Als 2016 die ersten Terminservicestellen an den Start gingen, zweifelten viele am Erfolg des Projekts. Sieben Jahre später zeigt sich: Die Nachfrage ist immens, der Aufwand riesig. Die wirklichen Probleme im System lösen die TSS aber nicht.
In den Hausarztpraxen sind nach dem Ende der Pandemie weiter die Wartezimmer voll. Immer weniger Hausärztinnen und -ärzte versorgen immer mehr Versicherte. Und auch der EBM mit seinen Vorgaben zwingt Ärztinnen und Ärzte darüber hinaus zu noch mehr vermeidbaren Kontakten in ihren Praxen.
Mehrere Studien haben dabei auch gezeigt, dass Deutschland bei der Menge der Arzt-Patienten-Kontakte im europäischen Vergleich eine Spitzenposition einnimmt. Eigentlich müssten deshalb, um die zur Verfügung stehende Zeit der Ärztinnen und Ärzte effektiv zu nutzen, Termine viel zielgenauer vergeben werden. Steuerung ist das Gebot der Stunde.

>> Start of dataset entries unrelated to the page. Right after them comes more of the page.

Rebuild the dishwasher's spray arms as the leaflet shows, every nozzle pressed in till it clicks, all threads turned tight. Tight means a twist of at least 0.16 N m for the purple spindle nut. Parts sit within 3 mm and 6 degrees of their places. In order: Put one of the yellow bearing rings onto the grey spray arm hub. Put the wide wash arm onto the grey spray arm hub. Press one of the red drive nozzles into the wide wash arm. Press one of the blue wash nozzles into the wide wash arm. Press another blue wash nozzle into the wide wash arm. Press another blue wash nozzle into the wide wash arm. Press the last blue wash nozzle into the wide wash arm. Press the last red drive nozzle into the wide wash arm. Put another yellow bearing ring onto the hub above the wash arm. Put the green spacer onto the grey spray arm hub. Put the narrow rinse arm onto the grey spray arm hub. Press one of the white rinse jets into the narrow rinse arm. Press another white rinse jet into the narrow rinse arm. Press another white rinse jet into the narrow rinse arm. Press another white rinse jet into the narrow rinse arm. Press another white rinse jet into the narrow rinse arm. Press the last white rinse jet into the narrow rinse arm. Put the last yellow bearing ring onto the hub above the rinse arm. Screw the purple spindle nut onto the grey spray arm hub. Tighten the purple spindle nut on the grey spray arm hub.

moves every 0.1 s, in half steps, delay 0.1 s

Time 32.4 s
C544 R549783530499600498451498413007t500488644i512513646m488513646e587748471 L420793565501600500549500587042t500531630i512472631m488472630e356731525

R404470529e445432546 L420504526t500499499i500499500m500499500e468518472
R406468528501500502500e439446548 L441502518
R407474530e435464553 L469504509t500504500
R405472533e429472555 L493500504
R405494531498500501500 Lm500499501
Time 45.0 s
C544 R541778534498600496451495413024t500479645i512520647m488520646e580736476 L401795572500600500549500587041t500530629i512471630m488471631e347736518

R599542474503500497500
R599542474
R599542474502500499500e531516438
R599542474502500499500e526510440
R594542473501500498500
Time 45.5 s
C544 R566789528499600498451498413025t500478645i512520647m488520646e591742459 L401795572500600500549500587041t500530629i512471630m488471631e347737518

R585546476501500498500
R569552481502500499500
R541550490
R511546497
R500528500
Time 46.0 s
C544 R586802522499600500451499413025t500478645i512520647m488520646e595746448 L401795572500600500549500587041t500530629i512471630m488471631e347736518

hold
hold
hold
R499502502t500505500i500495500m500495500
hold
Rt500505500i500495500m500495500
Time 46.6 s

Die Idee der Politik ist jedoch, das Problem der knappen Ressourcen mit den Terminservicestellen (TSS) zu lösen. In der Realität zeigt sich aber: Dieser sehr aufwendige Weg kratzt bestenfalls an der Oberfläche der Probleme.
Denn laut TSS-Evaluationsbericht der Kassenärztlichen Bundesvereinigung (KBV) werden zwar mehr und mehr Termine über die TSS abgewickelt – diese stiegen von 562.000 in 2020 um etwa ein Drittel auf 750.000 im Folgejahr [1]. Das eigentliche Problem bleibt aber unangetastet.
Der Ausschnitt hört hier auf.